Un caffè “On the road” con Jack Kerouac

Non vedo dove prendere un caffè con Kerouac se non in saloon dove una strada polverosa ne incrocia un’altra cavalcata da giganteschi camion, non lontano da una desolata stazione ferroviaria. E se dio vuole sul bancone ci sono ancora due fette di torta di mele su cui ci facciamo mettere un bel po’ di gelato cremoso.

A quest’ora non abbiamo ancora bevuto niente di troppo forte e gli strappo un ricordo, una visione direbbe lui.

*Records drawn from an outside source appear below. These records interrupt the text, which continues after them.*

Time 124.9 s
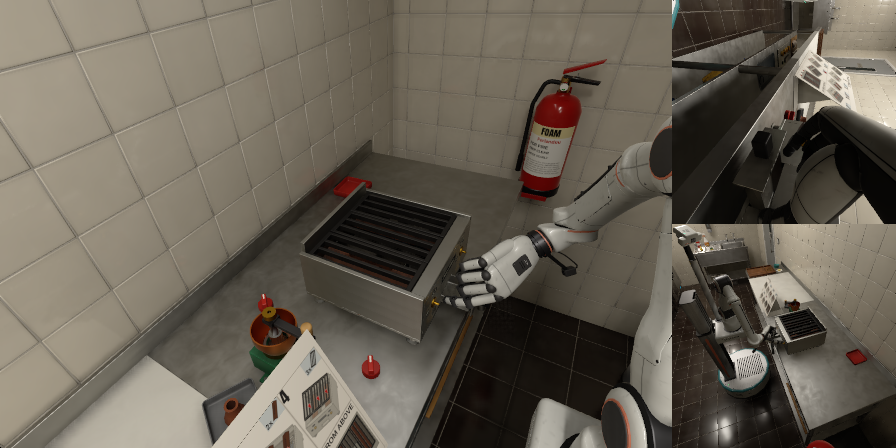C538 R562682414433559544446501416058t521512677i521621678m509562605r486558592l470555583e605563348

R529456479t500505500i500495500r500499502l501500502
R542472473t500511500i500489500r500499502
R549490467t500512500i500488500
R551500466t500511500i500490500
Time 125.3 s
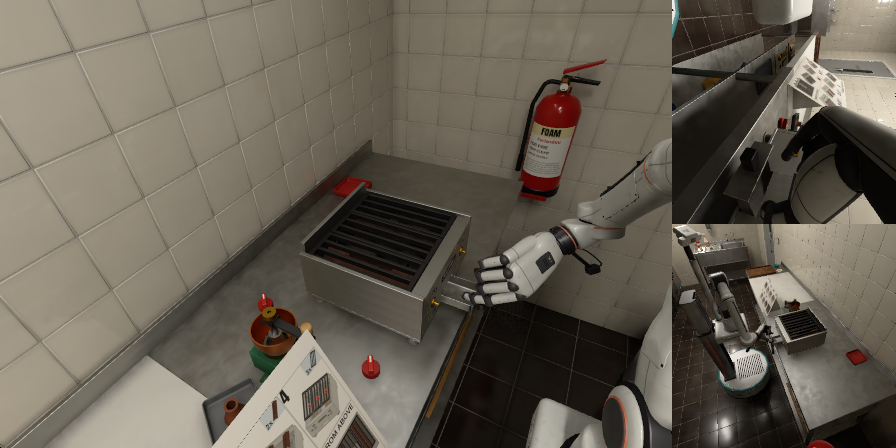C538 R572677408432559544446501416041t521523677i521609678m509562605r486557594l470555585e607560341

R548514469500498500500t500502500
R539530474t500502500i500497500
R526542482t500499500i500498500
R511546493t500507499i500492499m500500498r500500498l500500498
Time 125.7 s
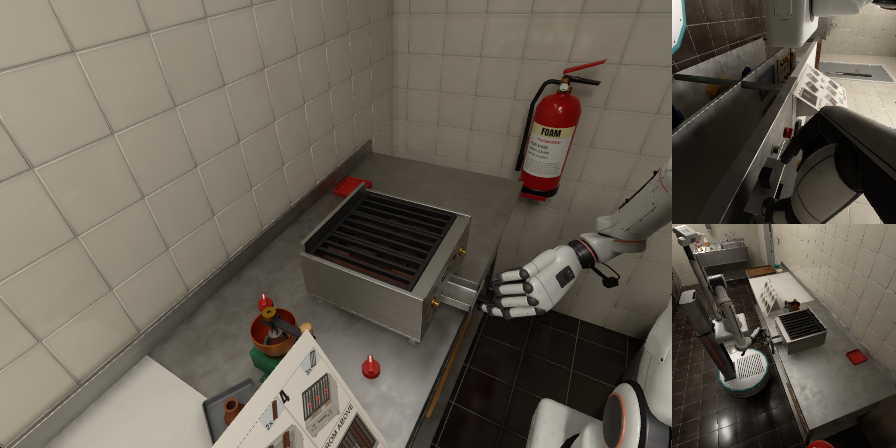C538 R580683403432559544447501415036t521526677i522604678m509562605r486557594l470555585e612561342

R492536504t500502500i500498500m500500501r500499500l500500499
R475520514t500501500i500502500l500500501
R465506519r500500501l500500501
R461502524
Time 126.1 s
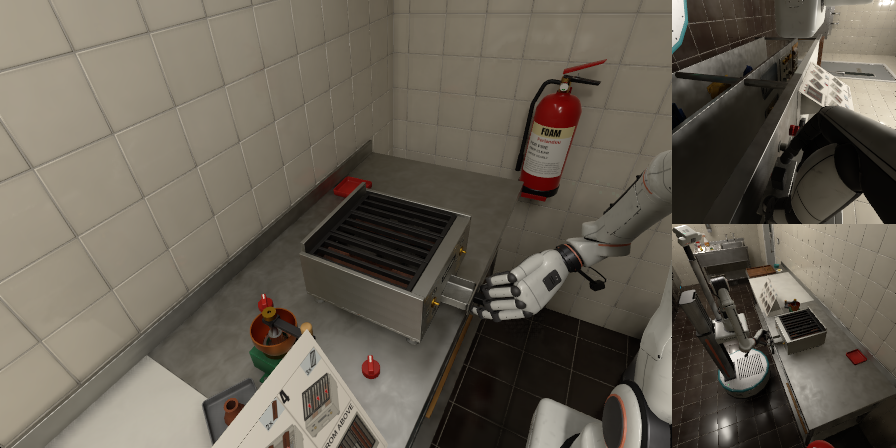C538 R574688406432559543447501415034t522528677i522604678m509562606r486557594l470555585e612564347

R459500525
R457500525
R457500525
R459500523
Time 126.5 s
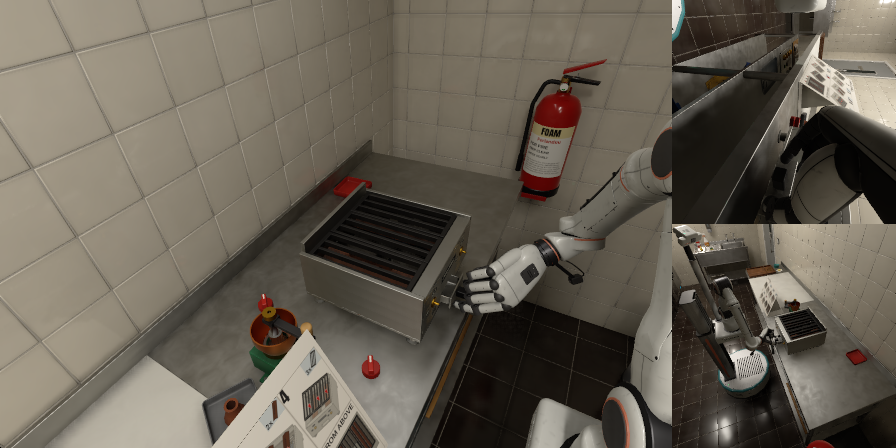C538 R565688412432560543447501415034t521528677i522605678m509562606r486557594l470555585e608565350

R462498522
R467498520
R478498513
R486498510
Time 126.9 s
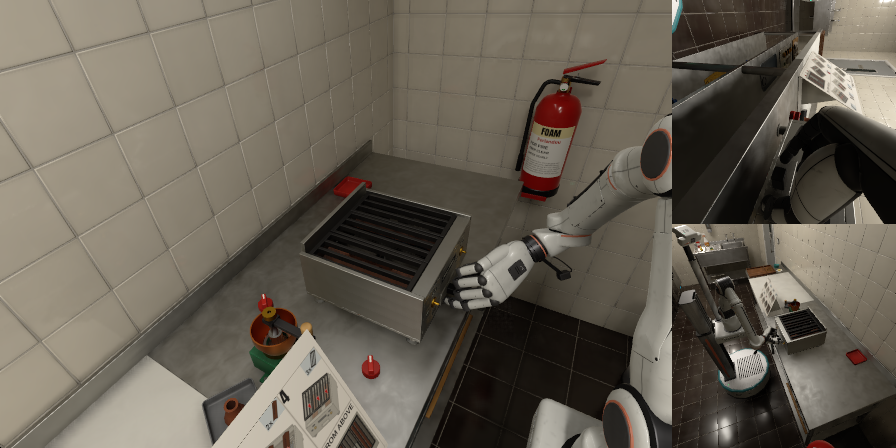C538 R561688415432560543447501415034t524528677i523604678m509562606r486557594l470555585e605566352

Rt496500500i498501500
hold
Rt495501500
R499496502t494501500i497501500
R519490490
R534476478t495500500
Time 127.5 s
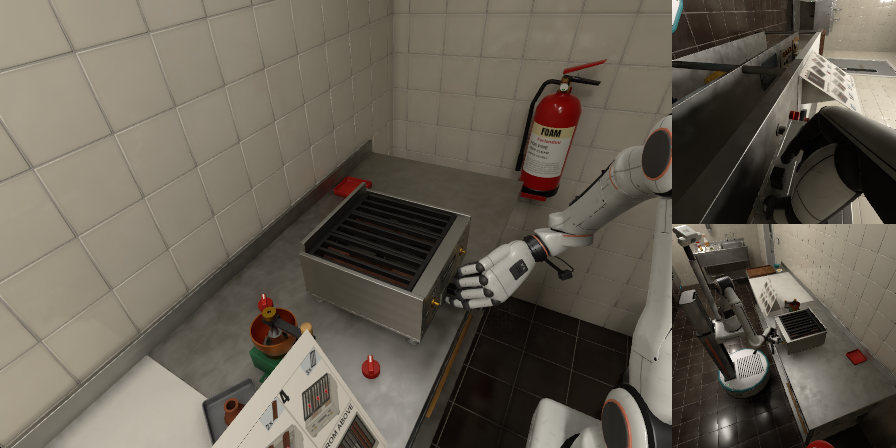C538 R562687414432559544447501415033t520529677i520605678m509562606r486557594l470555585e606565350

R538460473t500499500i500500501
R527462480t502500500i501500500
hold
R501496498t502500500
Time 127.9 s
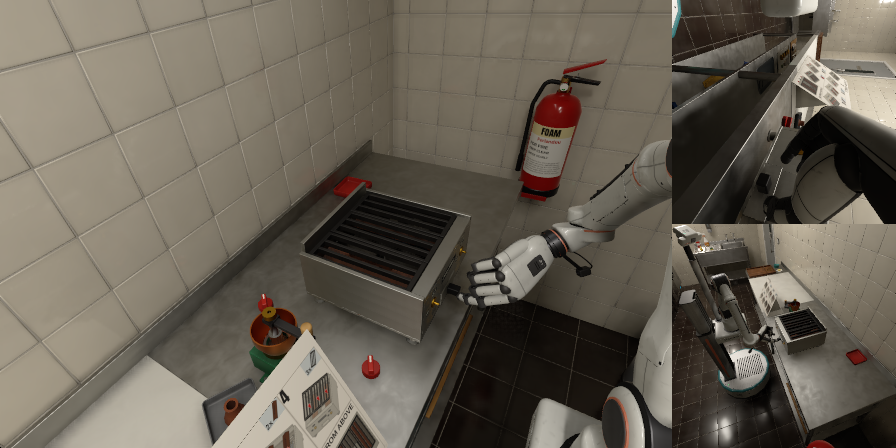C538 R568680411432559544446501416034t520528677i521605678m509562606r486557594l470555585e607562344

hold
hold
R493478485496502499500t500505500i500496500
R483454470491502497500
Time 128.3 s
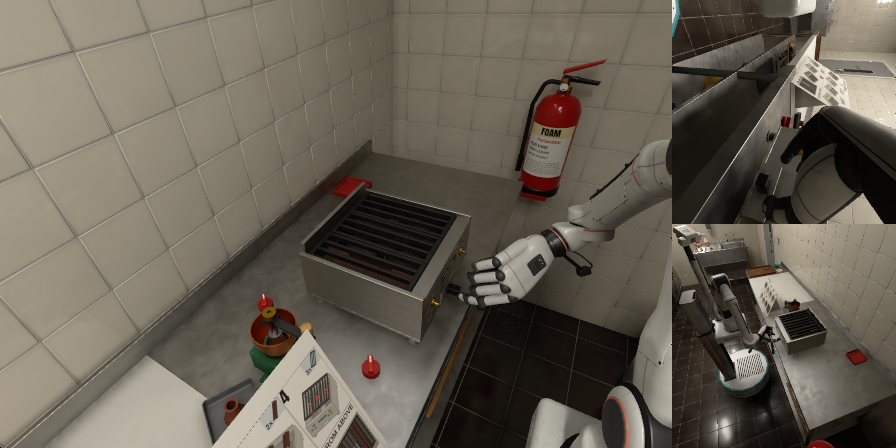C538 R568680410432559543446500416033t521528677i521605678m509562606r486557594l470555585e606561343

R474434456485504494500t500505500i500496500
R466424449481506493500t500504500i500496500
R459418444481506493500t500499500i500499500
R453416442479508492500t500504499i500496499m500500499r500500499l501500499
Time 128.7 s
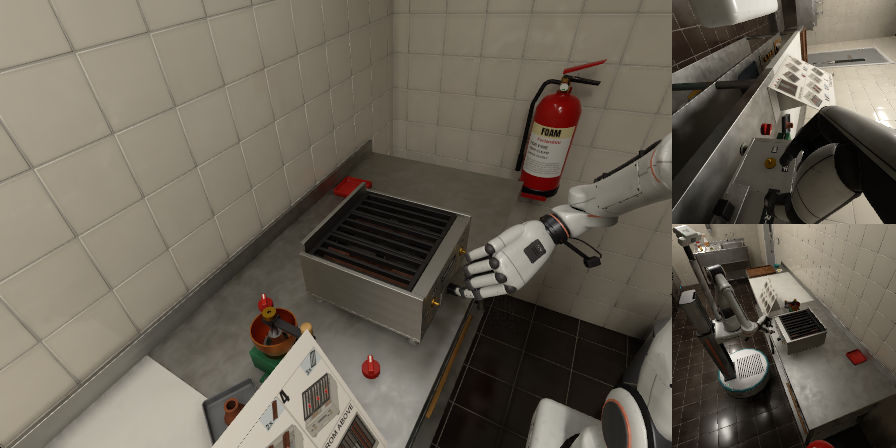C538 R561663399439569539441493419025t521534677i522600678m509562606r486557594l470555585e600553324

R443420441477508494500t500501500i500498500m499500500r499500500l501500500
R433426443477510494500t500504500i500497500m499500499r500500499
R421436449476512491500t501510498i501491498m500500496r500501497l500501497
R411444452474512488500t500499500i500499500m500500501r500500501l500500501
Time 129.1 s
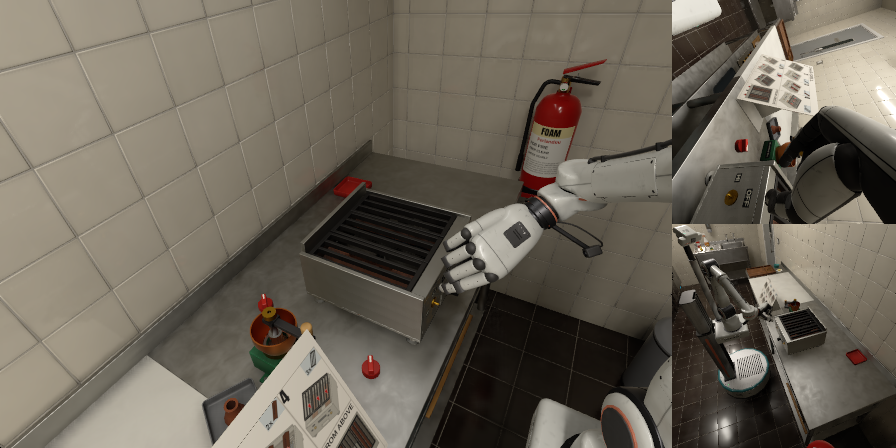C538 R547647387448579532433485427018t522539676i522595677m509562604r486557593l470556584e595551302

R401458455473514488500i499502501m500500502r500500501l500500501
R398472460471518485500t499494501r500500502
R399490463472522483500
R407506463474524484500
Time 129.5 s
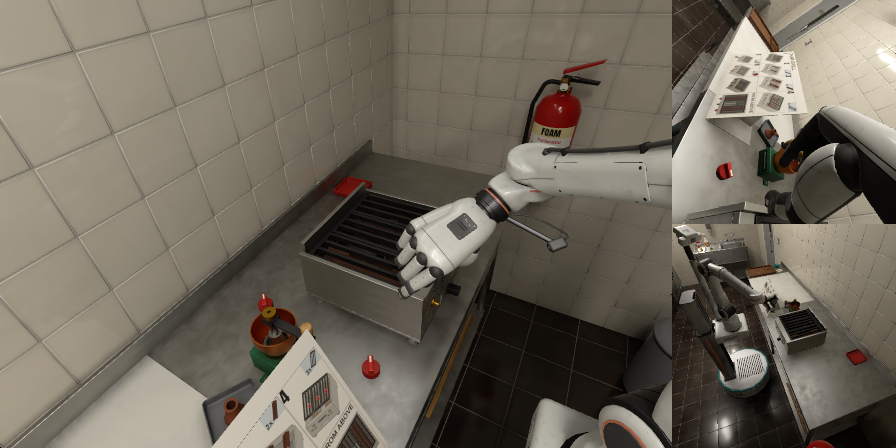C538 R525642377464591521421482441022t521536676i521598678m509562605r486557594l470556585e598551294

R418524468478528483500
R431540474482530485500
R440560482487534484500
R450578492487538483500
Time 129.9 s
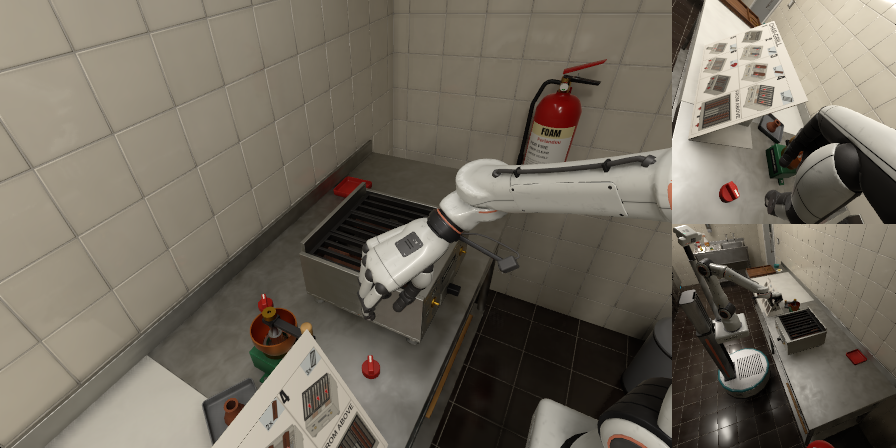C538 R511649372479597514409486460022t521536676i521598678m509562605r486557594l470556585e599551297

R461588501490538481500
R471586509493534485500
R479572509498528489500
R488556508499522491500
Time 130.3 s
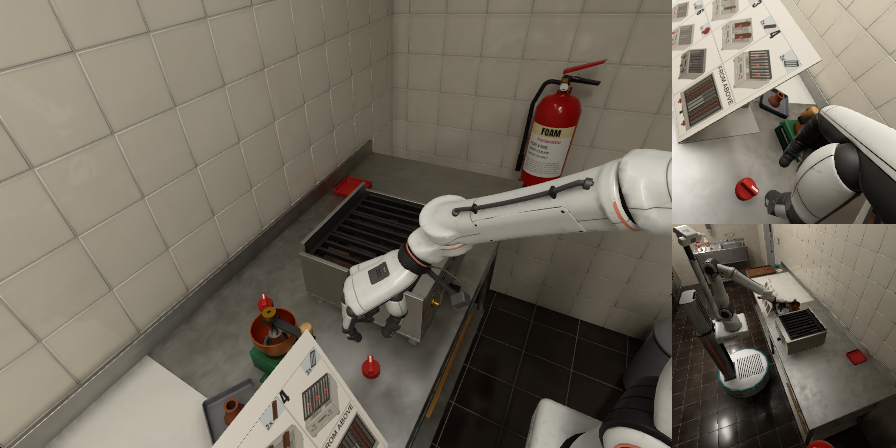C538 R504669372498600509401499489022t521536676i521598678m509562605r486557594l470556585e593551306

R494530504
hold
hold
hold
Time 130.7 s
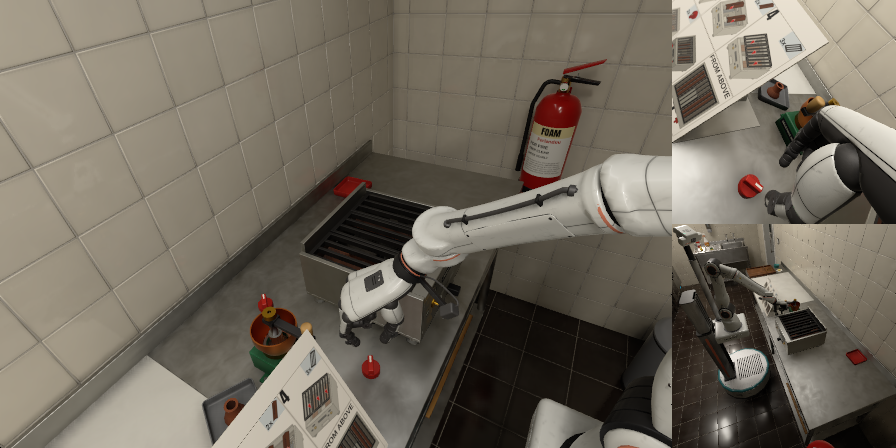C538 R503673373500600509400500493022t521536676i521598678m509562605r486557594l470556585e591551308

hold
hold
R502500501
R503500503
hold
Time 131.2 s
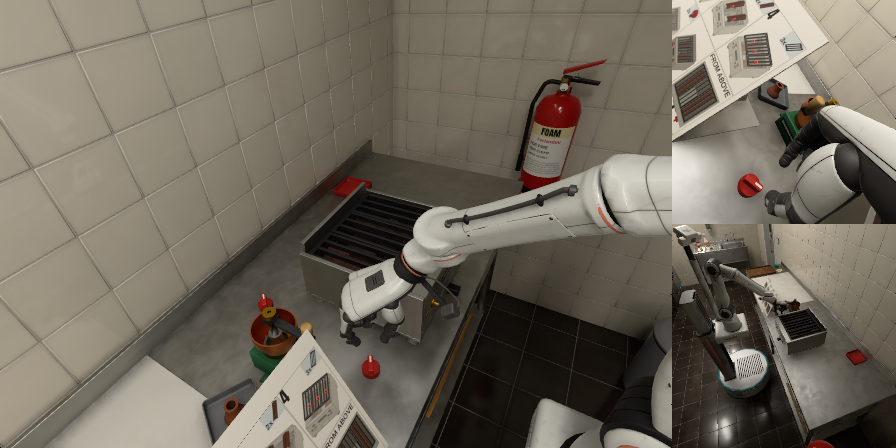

“Durante la depressione” mi disse il cowboy “saltavo su vagoni merci almeno una volta al mese. A quei tempi c’erano centinaia di uomini che viaggiavano su vagoni aperti o chiusi, e non solo vagabondi, uomini di tutti i tipi, disoccupati che si spostavano in continuazione, certe volte senza nemmeno una meta precisa. Era così in tutto il West. A quei tempi i frenatori facevano finta di niente. Oggi non so. Non so cosa farmene io, del Nebraska. Sai, negli anni 30 questo posto era solo una gran nuvola di polvere a perdita d’occhio. Non si riusciva respirare. La terra era nera. Ero qui, a quei tempi. Possono anche restituirlo agli indiani, il Nebraska, per quel che me ne importa. Lo odio più di ogni altro al mondo, questo posto maledetto. Adesso sto nel Montana, a Missoula. Devi venir su una volta, vedrai che paradiso.”